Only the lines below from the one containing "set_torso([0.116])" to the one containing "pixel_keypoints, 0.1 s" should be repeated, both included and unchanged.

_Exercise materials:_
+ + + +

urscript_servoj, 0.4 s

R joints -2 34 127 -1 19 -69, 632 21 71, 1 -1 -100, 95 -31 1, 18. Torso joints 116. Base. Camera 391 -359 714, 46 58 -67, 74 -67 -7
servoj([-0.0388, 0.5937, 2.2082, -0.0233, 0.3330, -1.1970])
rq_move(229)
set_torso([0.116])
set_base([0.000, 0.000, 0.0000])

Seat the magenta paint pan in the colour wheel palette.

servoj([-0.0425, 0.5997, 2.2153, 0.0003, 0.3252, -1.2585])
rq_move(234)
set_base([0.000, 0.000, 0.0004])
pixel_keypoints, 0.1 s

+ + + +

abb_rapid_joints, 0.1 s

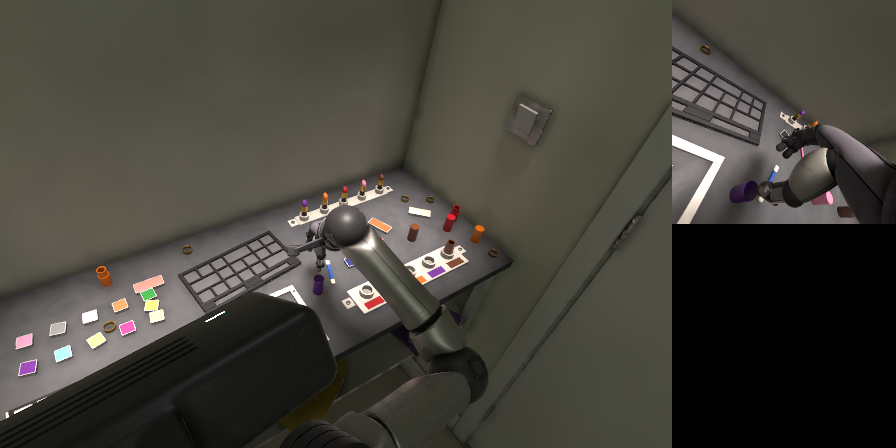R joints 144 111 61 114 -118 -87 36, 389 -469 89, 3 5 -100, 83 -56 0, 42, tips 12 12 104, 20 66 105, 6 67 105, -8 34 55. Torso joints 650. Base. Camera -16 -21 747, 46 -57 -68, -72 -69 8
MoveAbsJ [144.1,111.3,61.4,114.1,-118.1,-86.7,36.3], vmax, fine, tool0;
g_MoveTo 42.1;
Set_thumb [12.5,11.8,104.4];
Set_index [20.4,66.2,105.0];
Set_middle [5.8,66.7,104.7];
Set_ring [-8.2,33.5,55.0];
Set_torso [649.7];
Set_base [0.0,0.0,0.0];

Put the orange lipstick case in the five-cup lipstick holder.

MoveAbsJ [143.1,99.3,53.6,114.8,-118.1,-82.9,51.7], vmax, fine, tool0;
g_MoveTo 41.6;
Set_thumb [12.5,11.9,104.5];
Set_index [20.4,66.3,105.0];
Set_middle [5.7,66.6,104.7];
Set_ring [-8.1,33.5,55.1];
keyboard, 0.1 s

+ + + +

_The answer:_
set_torso([0.116])
set_base([0.000, 0.000, 0.0000])

Seat the magenta paint pan in the colour wheel palette.

servoj([-0.0425, 0.5997, 2.2153, 0.0003, 0.3252, -1.2585])
rq_move(234)
set_base([0.000, 0.000, 0.0004])
pixel_keypoints, 0.1 s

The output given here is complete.